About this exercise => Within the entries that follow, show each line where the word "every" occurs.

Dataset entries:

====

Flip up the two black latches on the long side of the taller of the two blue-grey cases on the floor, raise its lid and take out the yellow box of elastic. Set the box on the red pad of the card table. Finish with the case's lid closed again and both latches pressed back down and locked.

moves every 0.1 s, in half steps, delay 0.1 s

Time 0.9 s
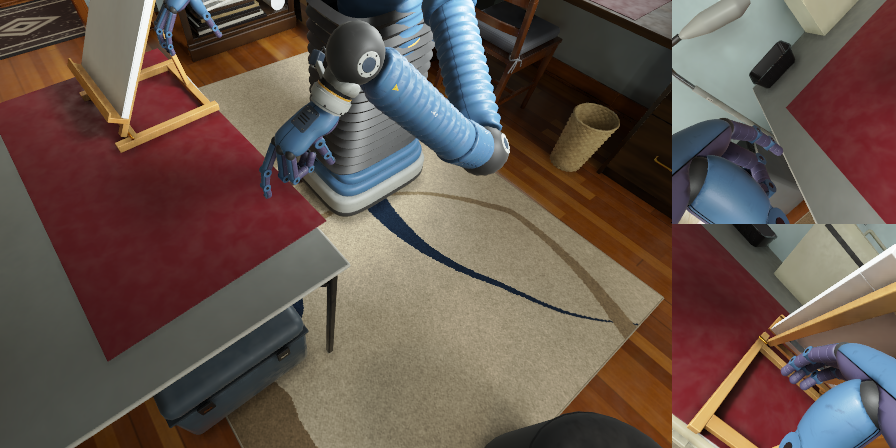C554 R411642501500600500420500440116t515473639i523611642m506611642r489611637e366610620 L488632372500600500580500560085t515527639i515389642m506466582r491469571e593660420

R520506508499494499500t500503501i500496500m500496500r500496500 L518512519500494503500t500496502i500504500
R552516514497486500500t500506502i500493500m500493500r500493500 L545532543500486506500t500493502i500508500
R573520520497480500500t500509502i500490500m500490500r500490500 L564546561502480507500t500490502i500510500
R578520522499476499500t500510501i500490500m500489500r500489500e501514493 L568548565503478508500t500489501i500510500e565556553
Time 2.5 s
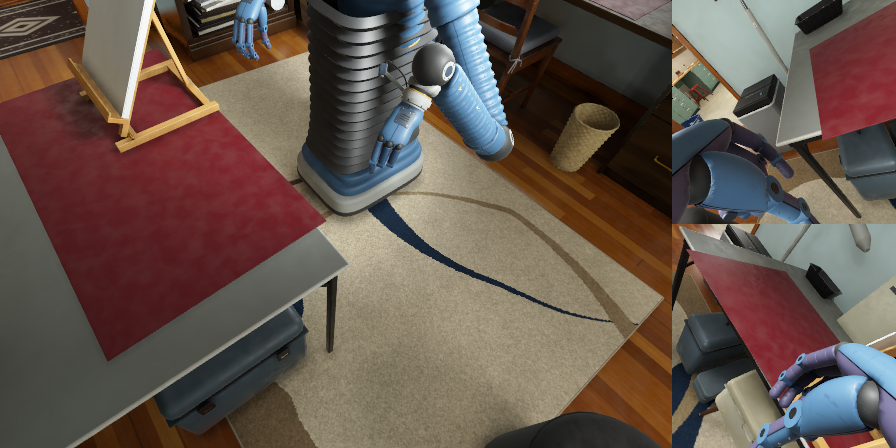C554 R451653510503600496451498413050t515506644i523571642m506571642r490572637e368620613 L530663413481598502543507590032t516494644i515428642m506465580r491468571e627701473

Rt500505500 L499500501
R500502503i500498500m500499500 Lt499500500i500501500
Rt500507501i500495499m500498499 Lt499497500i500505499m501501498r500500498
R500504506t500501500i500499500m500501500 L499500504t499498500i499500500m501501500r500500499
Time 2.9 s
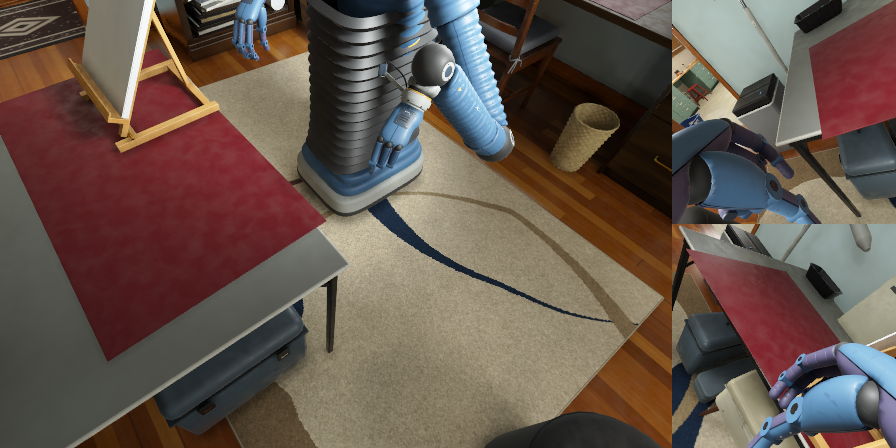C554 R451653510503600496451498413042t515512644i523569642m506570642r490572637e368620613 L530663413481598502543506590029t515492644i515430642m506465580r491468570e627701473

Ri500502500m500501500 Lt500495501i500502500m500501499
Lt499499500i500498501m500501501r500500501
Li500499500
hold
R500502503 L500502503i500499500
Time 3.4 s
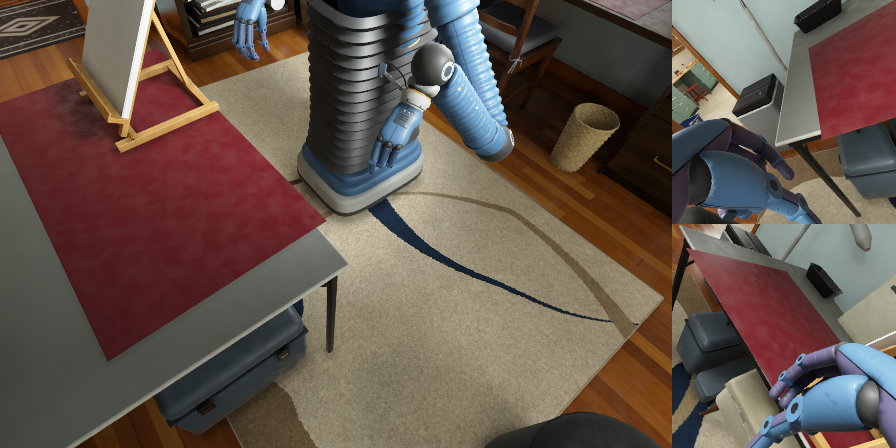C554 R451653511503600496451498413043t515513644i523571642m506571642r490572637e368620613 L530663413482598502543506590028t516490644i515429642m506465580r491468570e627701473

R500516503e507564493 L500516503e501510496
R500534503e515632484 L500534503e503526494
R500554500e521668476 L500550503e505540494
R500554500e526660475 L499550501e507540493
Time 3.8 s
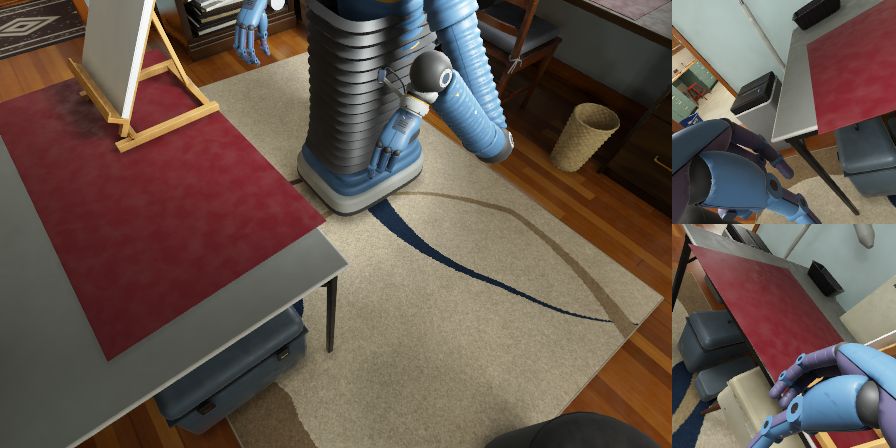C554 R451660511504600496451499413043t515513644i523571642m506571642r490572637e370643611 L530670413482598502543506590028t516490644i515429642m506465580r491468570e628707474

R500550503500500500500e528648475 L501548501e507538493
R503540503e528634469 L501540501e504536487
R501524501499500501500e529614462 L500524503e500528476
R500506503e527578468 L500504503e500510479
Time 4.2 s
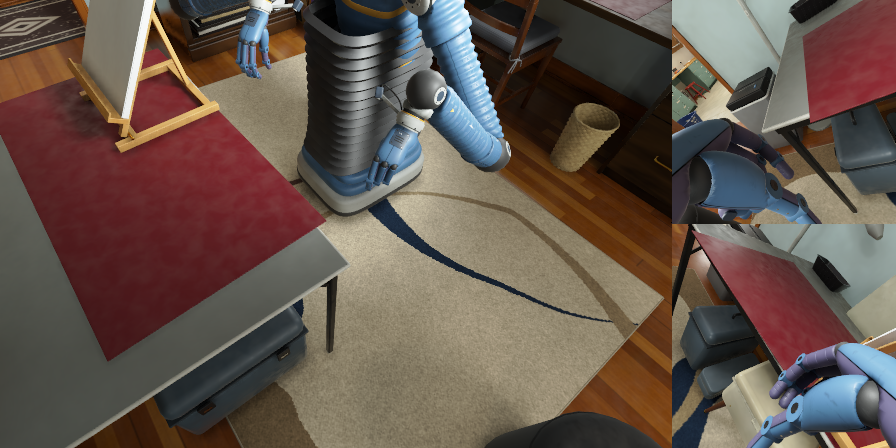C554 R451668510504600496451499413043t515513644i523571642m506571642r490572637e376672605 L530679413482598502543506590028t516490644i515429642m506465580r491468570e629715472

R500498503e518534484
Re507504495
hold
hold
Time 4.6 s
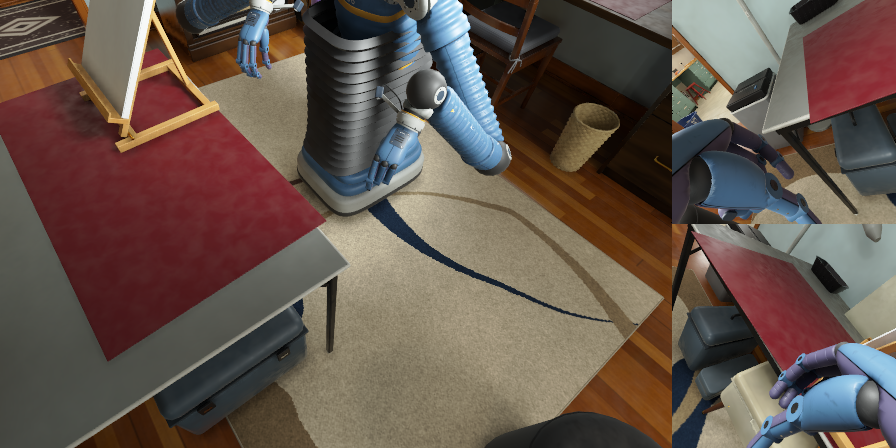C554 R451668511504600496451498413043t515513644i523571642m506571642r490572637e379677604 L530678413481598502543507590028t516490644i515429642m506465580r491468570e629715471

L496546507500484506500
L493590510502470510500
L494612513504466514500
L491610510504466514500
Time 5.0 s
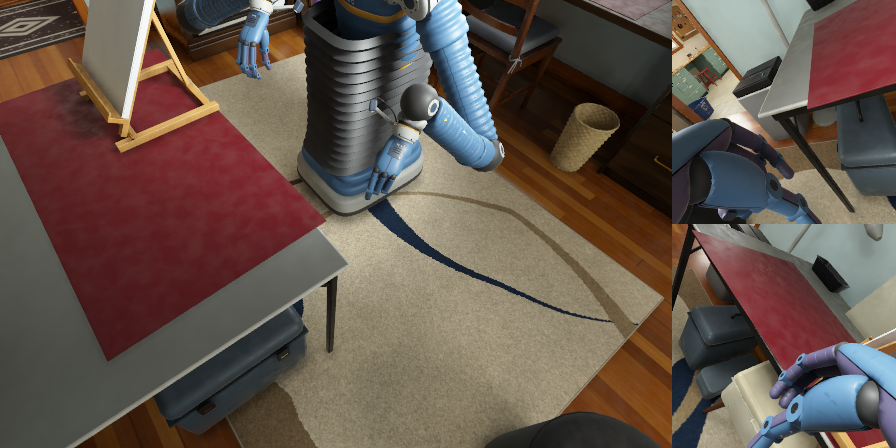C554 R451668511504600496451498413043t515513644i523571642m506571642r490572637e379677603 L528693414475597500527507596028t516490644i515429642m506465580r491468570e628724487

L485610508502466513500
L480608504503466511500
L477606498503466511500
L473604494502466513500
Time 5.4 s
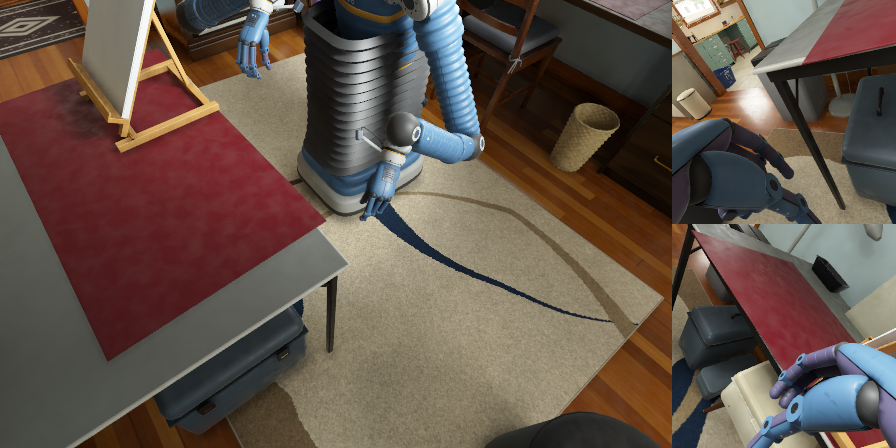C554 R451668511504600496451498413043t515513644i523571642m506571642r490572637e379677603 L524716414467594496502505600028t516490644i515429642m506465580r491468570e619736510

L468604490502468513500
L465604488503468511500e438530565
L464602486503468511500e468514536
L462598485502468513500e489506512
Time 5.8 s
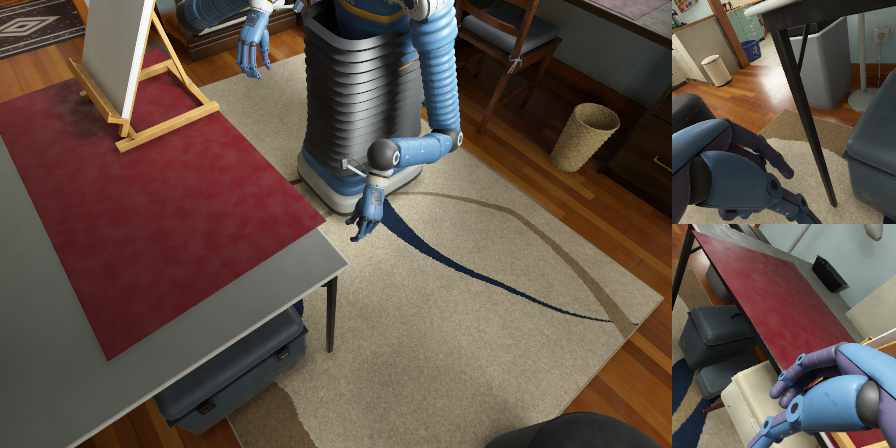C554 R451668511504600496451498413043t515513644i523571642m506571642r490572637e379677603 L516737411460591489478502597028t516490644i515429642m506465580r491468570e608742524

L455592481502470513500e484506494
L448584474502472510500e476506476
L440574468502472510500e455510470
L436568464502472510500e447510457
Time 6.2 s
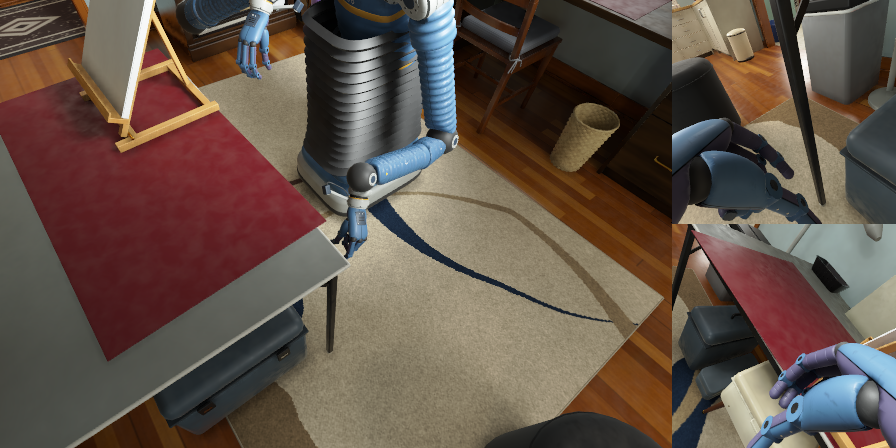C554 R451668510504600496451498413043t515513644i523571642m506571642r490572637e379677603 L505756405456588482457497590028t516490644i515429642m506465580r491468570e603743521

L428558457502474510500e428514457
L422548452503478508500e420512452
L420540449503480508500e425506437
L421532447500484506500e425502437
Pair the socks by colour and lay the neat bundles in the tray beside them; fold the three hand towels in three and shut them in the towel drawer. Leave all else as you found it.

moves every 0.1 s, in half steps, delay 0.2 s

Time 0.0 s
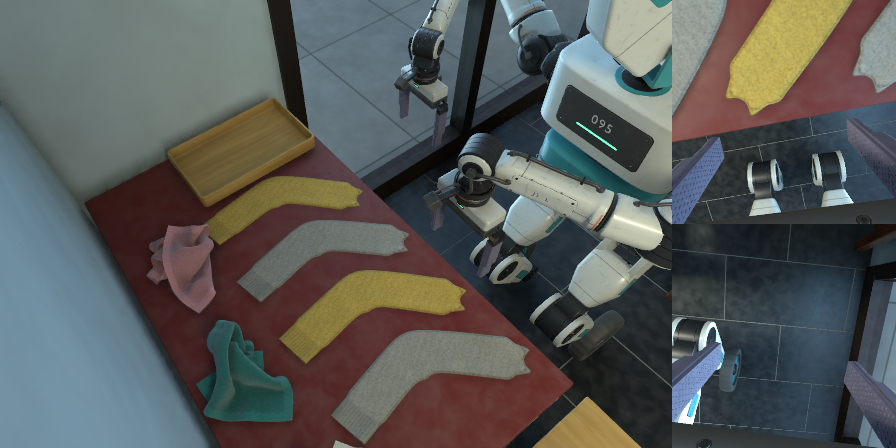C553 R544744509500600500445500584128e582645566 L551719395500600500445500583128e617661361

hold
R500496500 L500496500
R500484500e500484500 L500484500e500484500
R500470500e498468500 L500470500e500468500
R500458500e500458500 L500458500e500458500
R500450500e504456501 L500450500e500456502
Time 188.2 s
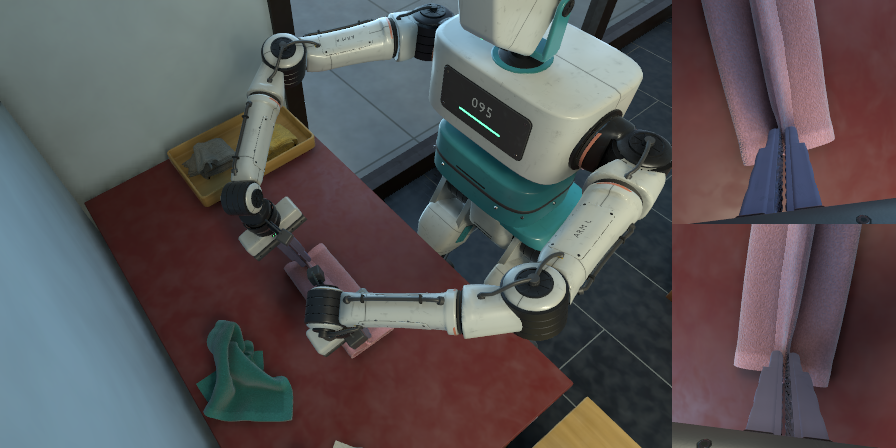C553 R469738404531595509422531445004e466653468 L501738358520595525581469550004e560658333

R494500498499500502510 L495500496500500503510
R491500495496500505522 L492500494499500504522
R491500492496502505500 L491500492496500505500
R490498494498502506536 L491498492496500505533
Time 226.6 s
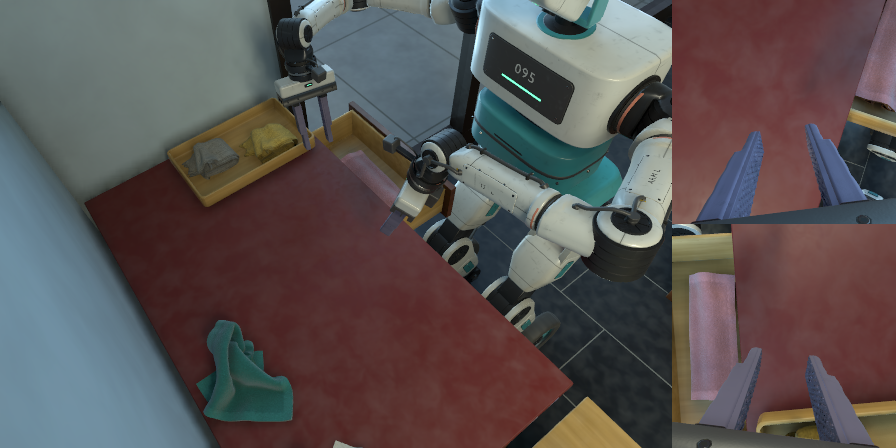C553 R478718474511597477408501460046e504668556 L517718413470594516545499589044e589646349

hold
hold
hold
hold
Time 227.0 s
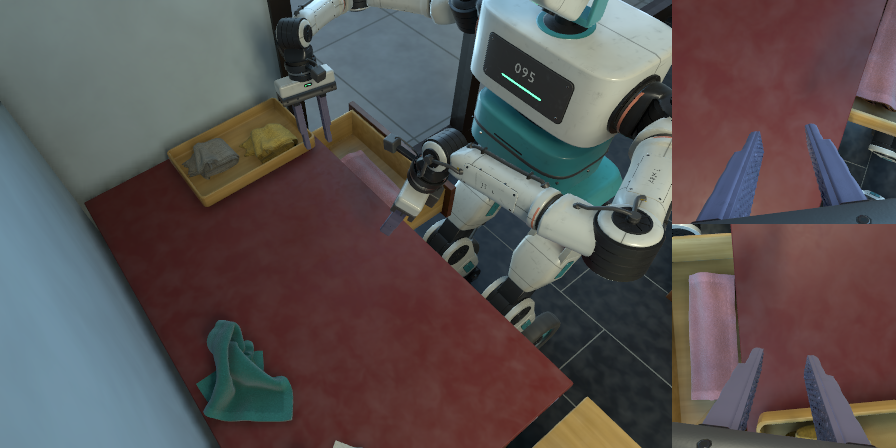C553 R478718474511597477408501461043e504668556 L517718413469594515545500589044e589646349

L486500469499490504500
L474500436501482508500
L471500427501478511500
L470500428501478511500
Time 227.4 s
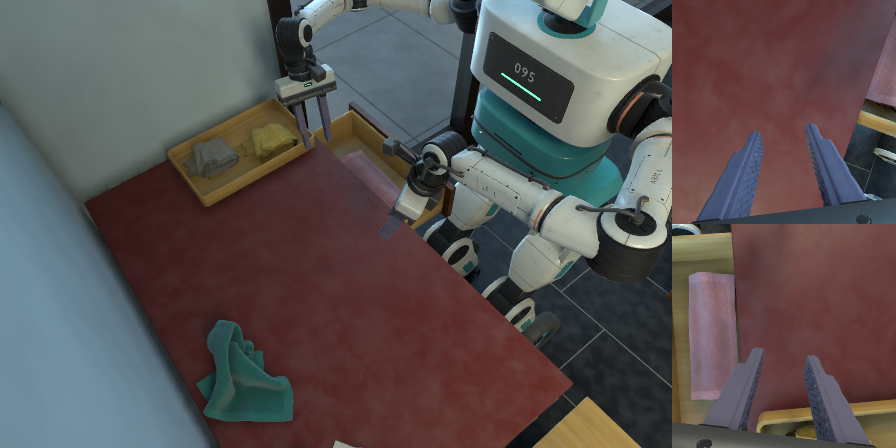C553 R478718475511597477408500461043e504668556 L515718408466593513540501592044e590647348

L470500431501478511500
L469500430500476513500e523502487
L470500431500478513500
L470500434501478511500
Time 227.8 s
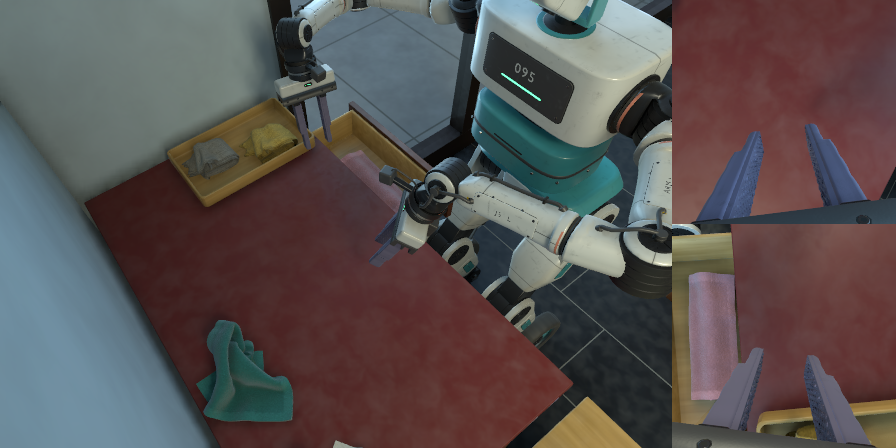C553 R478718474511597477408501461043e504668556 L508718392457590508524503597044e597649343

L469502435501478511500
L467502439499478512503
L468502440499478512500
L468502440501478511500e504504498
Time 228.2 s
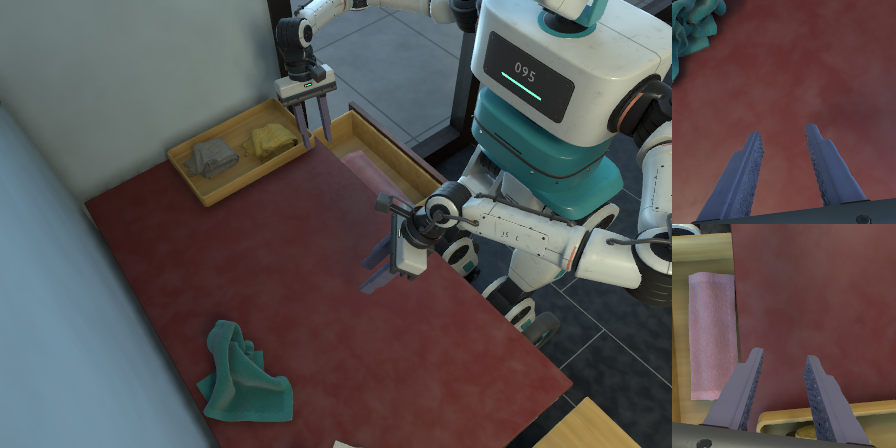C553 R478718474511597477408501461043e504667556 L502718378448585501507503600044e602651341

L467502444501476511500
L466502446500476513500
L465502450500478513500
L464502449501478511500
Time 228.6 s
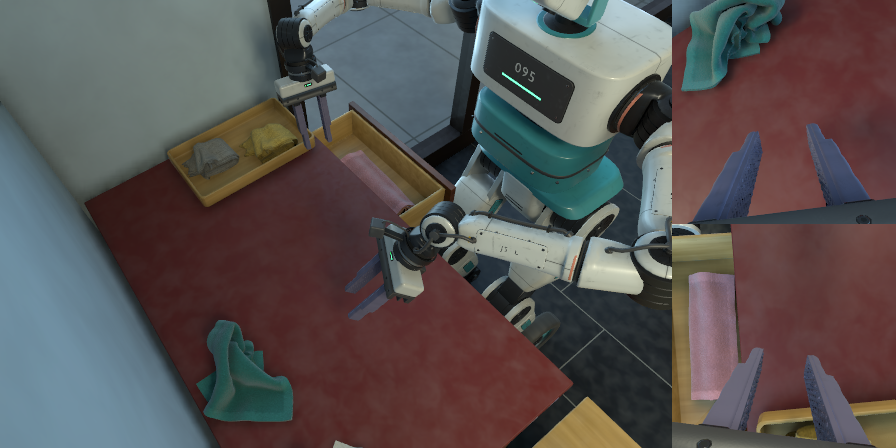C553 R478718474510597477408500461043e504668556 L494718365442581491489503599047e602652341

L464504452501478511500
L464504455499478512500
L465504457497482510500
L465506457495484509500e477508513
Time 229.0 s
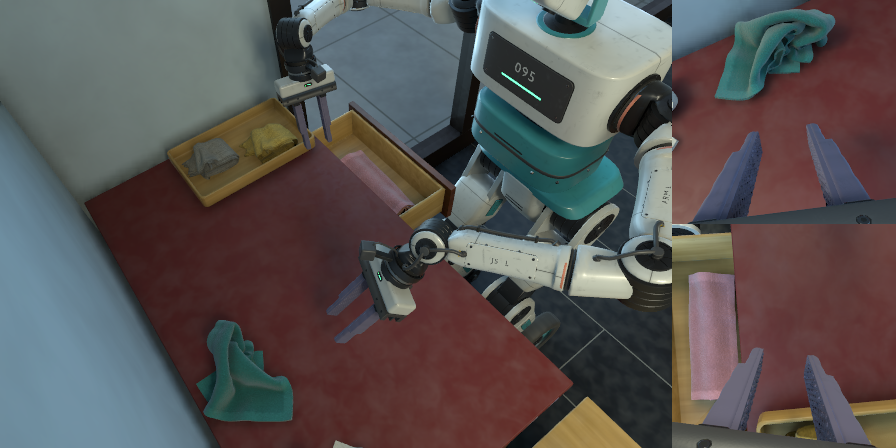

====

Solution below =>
moves every 0.1 s, in half steps, delay 0.1 s
moves every 0.1 s, in half steps, delay 0.2 s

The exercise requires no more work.